Я в ярости лягнул горшок Анвара, и волна мочи окатила свесившуюся до пола простыню. Он не пошевелился. Мы с Джамилой вышли из комнаты. Пусть поспит в собственной моче. Я представил, как позже он поднесет этот конец простыни к носу, ко рту. Разве не был он всегда добр ко мне, мой дядя Анвар? Всегда принимал меня таким, какой я есть, никогда не оговаривал. Я ринулся в ванную комнату, схватил мокрую тряпку, вернулся и тер простыню, пока не убедился, что она больше не воняет. С моей стороны было глупо настолько возненавидеть его неблагоразумие, чтобы облить мочой кровать. Но, отжимая простыню, я сообразил, что он даже не понимает, зачем я ползаю около него на коленях.
Джамила вышла ко мне, когда я отстегивал велосипед.
- Что ты теперь будешь делать, Джемми?
- Понятия не имею. А ты что предлагаешь?
- Я тоже не знаю.
- Ну вот!
- Но я подумаю, - сказал я. - Обещаю до чего-нибудь додуматься.
- Спасибо.
И она бозо всякого стеснения заплакала, не прикрывая лица и не пытаясь остановиться.
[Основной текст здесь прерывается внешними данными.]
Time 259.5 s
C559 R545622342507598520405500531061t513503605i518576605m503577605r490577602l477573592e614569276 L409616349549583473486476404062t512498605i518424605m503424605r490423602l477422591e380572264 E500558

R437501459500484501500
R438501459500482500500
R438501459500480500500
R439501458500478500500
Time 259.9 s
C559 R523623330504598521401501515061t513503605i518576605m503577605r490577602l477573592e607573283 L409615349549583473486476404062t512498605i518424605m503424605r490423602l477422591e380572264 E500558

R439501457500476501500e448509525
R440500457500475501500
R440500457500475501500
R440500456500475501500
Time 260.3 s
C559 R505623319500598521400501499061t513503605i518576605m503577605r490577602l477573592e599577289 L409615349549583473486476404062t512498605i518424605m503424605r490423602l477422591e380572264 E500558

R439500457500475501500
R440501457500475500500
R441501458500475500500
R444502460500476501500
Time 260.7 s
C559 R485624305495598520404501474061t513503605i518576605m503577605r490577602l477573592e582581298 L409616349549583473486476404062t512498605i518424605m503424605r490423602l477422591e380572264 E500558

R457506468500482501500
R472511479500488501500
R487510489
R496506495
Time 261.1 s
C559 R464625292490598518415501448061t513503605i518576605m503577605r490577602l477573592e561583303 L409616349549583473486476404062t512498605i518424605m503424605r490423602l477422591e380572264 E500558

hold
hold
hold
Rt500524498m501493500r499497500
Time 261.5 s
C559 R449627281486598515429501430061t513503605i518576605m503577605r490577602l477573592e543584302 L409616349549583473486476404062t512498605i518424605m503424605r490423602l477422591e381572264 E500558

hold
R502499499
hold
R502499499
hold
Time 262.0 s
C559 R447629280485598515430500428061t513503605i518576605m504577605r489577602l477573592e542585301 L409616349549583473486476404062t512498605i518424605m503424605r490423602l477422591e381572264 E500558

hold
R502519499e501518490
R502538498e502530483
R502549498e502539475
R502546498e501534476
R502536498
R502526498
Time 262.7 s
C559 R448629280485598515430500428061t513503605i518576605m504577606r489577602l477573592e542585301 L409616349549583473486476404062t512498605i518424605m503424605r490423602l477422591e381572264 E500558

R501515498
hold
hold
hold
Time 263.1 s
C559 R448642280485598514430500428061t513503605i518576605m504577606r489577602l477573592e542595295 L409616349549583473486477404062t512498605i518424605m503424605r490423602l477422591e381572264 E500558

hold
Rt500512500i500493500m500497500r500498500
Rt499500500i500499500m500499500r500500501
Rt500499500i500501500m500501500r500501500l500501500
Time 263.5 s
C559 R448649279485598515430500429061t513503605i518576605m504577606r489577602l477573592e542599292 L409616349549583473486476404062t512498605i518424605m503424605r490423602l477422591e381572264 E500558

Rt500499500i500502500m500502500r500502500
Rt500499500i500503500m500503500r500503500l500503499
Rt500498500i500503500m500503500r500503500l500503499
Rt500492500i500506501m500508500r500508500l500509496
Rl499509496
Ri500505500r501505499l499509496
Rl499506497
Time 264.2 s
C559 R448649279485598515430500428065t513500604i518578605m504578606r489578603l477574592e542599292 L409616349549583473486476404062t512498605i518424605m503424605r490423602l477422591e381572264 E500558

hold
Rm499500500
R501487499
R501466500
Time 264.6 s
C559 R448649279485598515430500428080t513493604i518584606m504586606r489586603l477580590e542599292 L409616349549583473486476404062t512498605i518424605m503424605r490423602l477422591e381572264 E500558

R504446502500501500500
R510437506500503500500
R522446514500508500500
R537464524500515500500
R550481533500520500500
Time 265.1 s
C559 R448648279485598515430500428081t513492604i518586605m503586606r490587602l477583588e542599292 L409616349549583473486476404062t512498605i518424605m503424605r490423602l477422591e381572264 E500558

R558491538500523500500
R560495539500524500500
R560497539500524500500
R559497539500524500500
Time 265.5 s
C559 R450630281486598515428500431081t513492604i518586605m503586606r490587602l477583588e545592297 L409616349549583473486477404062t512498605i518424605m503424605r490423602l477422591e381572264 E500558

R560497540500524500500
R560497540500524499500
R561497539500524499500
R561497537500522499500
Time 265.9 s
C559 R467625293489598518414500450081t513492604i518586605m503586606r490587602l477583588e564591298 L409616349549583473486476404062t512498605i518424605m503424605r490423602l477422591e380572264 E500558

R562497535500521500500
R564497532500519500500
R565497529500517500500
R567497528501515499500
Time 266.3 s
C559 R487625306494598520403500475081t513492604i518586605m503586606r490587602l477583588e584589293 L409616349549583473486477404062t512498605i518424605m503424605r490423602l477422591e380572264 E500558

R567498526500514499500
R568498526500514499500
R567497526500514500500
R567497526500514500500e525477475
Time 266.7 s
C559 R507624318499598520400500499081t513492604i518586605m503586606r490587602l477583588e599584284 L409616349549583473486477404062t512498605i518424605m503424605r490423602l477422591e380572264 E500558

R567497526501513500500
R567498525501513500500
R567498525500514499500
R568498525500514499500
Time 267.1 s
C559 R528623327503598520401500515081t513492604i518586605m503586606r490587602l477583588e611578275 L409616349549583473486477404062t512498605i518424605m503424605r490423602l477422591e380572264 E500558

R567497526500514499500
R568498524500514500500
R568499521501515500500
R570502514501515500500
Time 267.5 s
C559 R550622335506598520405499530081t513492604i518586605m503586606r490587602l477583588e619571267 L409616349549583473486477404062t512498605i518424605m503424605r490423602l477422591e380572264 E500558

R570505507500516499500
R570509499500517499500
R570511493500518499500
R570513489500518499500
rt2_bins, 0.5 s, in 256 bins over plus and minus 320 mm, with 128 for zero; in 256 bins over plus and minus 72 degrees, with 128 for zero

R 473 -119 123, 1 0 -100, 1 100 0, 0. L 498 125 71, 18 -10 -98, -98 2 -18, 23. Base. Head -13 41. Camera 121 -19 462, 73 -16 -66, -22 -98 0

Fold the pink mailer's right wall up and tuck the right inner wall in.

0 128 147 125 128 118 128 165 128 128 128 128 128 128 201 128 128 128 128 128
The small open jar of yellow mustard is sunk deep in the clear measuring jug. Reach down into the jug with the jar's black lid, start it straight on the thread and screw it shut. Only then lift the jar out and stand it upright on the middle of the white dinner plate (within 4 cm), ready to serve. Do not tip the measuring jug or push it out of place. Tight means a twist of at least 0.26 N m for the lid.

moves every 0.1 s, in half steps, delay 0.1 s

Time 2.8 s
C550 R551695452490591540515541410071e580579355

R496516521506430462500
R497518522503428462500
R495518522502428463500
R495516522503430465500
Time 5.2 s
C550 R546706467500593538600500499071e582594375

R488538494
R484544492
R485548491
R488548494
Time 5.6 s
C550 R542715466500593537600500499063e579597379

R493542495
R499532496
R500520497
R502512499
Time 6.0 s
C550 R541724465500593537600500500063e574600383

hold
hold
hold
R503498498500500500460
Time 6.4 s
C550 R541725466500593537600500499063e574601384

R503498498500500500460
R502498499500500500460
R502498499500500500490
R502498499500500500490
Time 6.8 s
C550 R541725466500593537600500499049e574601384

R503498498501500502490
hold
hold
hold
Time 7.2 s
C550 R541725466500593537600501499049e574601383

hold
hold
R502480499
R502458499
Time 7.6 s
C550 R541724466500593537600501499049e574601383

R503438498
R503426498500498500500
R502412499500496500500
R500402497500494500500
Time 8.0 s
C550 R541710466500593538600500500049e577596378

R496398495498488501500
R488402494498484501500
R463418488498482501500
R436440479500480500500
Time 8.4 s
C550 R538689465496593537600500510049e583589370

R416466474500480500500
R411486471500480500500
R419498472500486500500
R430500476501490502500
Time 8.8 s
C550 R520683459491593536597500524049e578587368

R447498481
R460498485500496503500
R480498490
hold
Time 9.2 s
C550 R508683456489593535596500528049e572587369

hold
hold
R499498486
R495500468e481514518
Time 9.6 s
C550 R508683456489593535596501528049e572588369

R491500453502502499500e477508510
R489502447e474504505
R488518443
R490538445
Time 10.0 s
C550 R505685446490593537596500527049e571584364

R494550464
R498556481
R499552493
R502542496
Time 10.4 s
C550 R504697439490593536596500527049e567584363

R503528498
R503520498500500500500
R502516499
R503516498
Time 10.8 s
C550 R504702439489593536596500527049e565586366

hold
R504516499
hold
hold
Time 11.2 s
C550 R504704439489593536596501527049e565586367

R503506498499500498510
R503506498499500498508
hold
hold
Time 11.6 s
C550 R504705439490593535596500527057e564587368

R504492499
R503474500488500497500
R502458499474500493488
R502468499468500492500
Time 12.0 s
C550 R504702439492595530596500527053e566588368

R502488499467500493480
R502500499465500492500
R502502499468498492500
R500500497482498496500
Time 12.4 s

Обычно я смущаюсь, когда девчонки ревут. Иногда нестерпимо хочется ударить их за это. Но Джамила действительно крепко вляпалась. Мы простояли у входа в "Райские Кущи", наверное, с полчаса, просто держа друг друга за руки и думая о будущем, - каждый о своем.
ГЛАВА ПЯТАЯ
Я любил пить чай и любил кататься на велосипеде. Садился на велик и ехал в чайный магазин на Хай-стрит посмотреть, какие у них продаются смеси. У меня в спальне громоздились бесчисленные коробки с чаем, и я бывал счастлив, когда удавалось раздобыть новые сорта, из которых можно получить оригинальные комбинации в заварном чайнике. Мне полагалось вовсю готовиться к проверочным по истории, английскому и политике. Но я знал, что все равно завалю их. Голова была занята другим. Иногда я принимал наркотики маленькие синие таблетки, чтобы взбодриться, но они нагоняли на меня тоску, от них сжимались яички, и казалось, вот-вот начнется сердечный приступ. Так что обычно я всю ночь распивал ароматный чай и слушал записи. Мне нравились немелодичные: "Кинг Кримсон", "Софт Мэшин", "Кептейн Бифхарт", Фрэнк Заппа и "Уайлд Мэн Фишер". Почти любую музыку можно было запросто достать в магазинах на Хай-стрит.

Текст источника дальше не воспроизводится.